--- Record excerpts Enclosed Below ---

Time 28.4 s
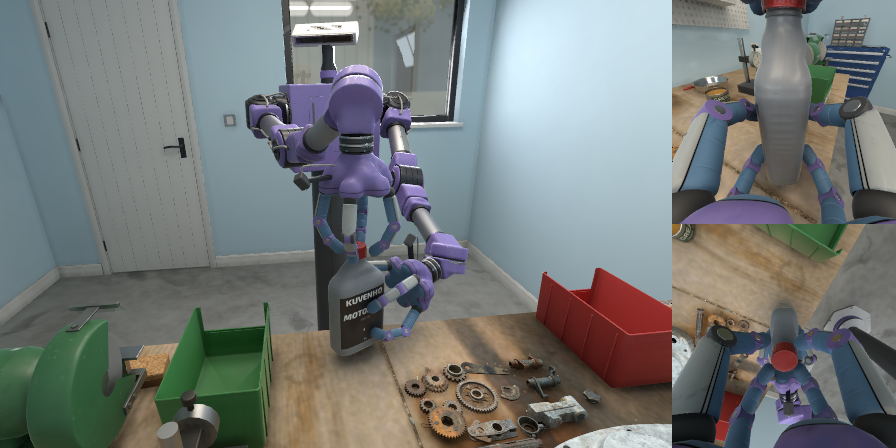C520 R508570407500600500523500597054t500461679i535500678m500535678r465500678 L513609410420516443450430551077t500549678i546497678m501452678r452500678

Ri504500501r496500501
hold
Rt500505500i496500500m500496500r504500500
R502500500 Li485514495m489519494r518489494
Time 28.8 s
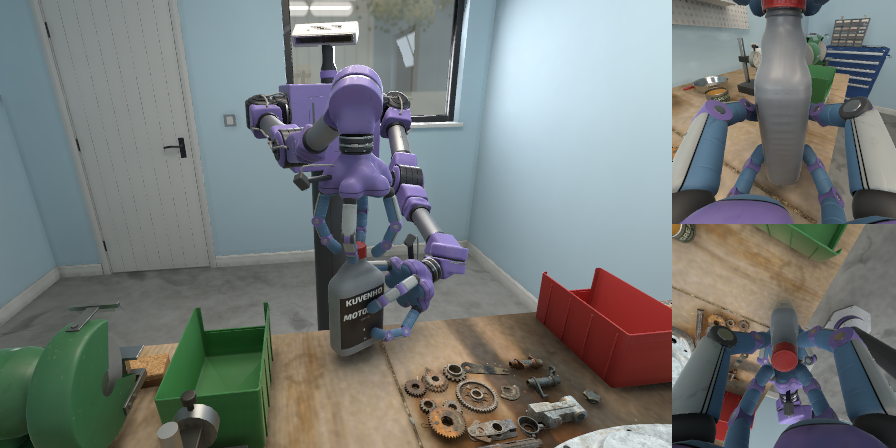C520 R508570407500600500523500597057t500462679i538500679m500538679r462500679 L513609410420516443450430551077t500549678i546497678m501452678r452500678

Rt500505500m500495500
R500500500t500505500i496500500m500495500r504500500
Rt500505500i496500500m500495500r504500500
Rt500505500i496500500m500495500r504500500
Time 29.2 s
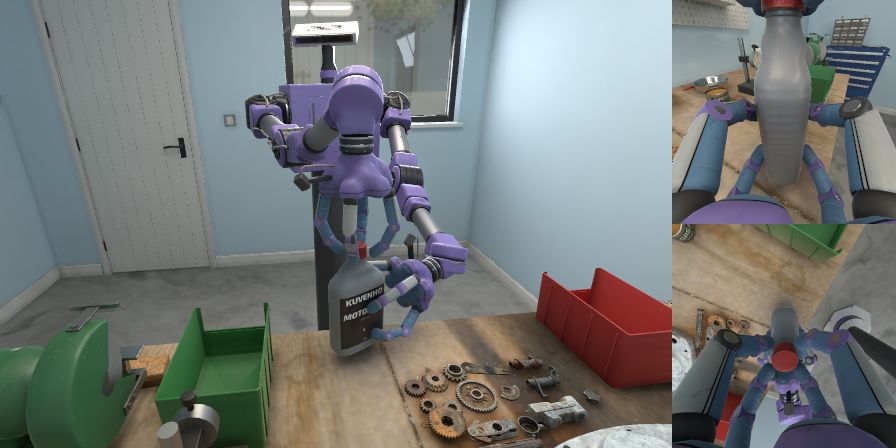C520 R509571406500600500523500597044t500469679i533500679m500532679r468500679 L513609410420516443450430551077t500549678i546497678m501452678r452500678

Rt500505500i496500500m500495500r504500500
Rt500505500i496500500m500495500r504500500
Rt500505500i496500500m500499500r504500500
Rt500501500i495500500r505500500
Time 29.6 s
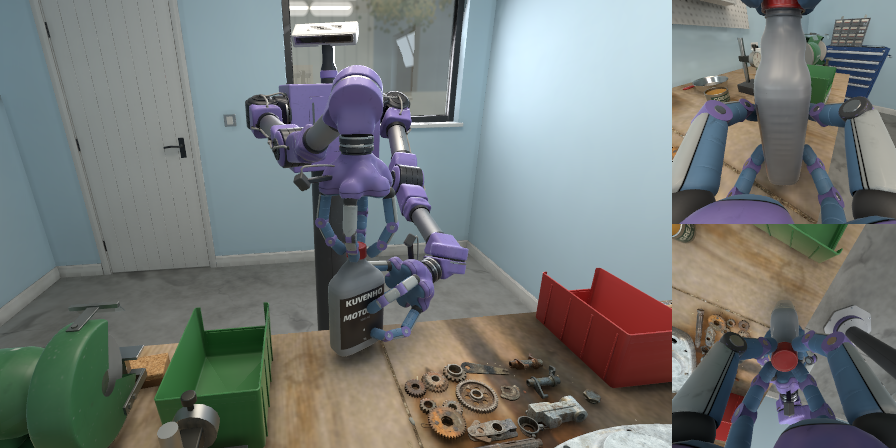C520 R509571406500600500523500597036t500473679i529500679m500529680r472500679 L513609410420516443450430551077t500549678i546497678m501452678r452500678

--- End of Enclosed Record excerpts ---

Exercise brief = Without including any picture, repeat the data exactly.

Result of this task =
Time 28.4 s
C520 R508570407500600500523500597054t500461679i535500678m500535678r465500678 L513609410420516443450430551077t500549678i546497678m501452678r452500678

Ri504500501r496500501
hold
Rt500505500i496500500m500496500r504500500
R502500500 Li485514495m489519494r518489494
Time 28.8 s
C520 R508570407500600500523500597057t500462679i538500679m500538679r462500679 L513609410420516443450430551077t500549678i546497678m501452678r452500678

Rt500505500m500495500
R500500500t500505500i496500500m500495500r504500500
Rt500505500i496500500m500495500r504500500
Rt500505500i496500500m500495500r504500500
Time 29.2 s
C520 R509571406500600500523500597044t500469679i533500679m500532679r468500679 L513609410420516443450430551077t500549678i546497678m501452678r452500678

Rt500505500i496500500m500495500r504500500
Rt500505500i496500500m500495500r504500500
Rt500505500i496500500m500499500r504500500
Rt500501500i495500500r505500500
Time 29.6 s
C520 R509571406500600500523500597036t500473679i529500679m500529680r472500679 L513609410420516443450430551077t500549678i546497678m501452678r452500678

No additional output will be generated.